I find it quite convenient to use both structs and np.ndarrays using dtypes like pyopencl.cltypes.float2. This is a clear and self documenting way to pass structured data to my kernels, as opposed to just a bunch of floats.
However I find certain behavior inconvenient. For example given:
import numpy as np
import pyopencl.cltypes as cltp
a = np.zeros((3,5), dtype=cltp.float2)
>>> a
array([[(0., 0.), (0., 0.), (0., 0.), (0., 0.), (0., 0.)],
[(0., 0.), (0., 0.), (0., 0.), (0., 0.), (0., 0.)],
[(0., 0.), (0., 0.), (0., 0.), (0., 0.), (0., 0.)]],
dtype=[(('x', 's0'), '<f4'), (('y', 's1'), '<f4')])

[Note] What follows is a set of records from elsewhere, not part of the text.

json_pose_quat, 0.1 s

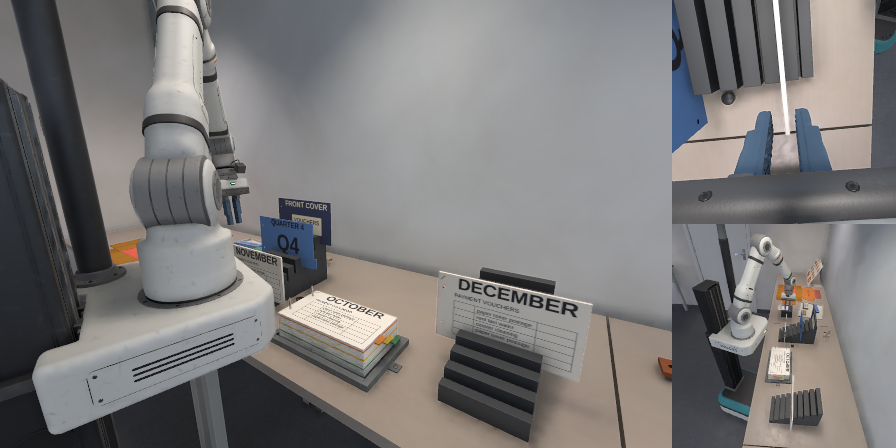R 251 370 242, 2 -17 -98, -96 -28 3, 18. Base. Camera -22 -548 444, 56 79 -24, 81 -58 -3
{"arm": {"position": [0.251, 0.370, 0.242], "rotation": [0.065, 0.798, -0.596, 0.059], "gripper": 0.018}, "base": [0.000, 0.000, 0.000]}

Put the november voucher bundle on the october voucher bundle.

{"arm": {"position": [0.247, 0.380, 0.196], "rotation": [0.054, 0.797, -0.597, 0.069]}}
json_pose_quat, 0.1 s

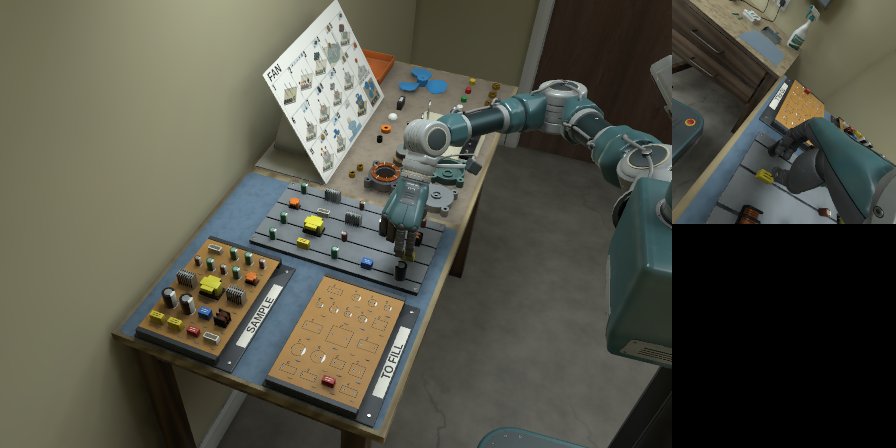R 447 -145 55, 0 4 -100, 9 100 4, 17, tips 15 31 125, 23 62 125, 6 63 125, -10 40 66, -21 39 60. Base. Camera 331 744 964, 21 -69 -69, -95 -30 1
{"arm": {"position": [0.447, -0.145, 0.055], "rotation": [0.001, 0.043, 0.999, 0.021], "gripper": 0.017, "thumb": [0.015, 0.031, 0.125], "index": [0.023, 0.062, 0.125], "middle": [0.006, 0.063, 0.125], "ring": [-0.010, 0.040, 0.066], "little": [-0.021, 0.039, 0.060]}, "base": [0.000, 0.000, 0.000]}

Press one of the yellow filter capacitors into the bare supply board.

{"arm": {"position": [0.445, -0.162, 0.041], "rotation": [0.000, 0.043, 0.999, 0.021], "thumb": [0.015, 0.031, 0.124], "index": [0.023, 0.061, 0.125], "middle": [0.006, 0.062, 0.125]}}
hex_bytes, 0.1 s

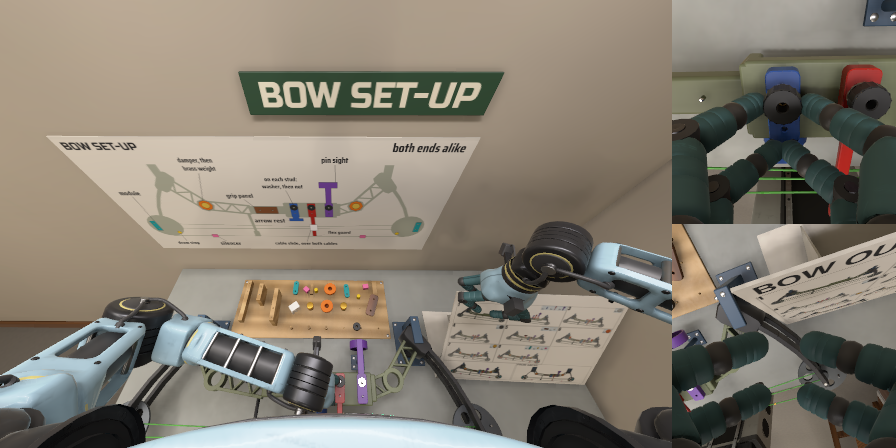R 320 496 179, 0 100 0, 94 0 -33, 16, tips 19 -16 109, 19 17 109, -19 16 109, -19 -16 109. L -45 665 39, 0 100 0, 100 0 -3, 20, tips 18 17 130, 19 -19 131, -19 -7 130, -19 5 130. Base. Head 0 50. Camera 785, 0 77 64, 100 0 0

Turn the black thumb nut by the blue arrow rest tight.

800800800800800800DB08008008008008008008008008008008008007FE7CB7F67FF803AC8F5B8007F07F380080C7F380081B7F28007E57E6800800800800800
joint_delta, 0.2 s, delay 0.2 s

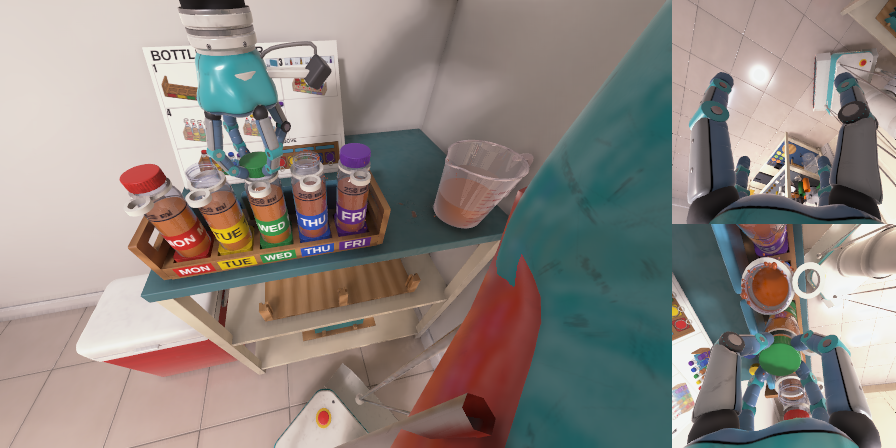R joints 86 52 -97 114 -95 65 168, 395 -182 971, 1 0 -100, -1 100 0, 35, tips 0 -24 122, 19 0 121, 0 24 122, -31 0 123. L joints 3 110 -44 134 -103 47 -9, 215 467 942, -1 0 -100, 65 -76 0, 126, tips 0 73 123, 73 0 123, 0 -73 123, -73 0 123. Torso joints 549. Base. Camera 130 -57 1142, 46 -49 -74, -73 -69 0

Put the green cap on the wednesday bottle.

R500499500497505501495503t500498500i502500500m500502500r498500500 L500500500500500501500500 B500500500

I can construct my data structure piecemeal before passing it to the kernel by doing e.g.
a[:,1] = (42,-42)
>>> a
array([[( 0., 0.), (42., -42.), ( 0., 0.), ( 0., 0.), ( 0., 0.)],
[( 0., 0.), (42., -42.), ( 0., 0.), ( 0., 0.), ( 0., 0.)],
[( 0., 0.), (42., -42.), ( 0., 0.), ( 0., 0.), ( 0., 0.)]],
dtype=[(('x', 's0'), '<f4'), (('y', 's1'), '<f4')])
which is nice. However I would also like to assign an array of size 2 to a float2, yet this fails.
a[:,1] = np.array((42,-42))
ValueError: could not broadcast input array from shape (2) into shape (3)
and I have to resort to doing this
a[:,1]['x'] = 42
a[:,1]['y'] = -42
which works, but kind of defeats the purpose of the whole thing.
Am I missing some obvious syntactic difference or is this feature just not supposed to be used this way?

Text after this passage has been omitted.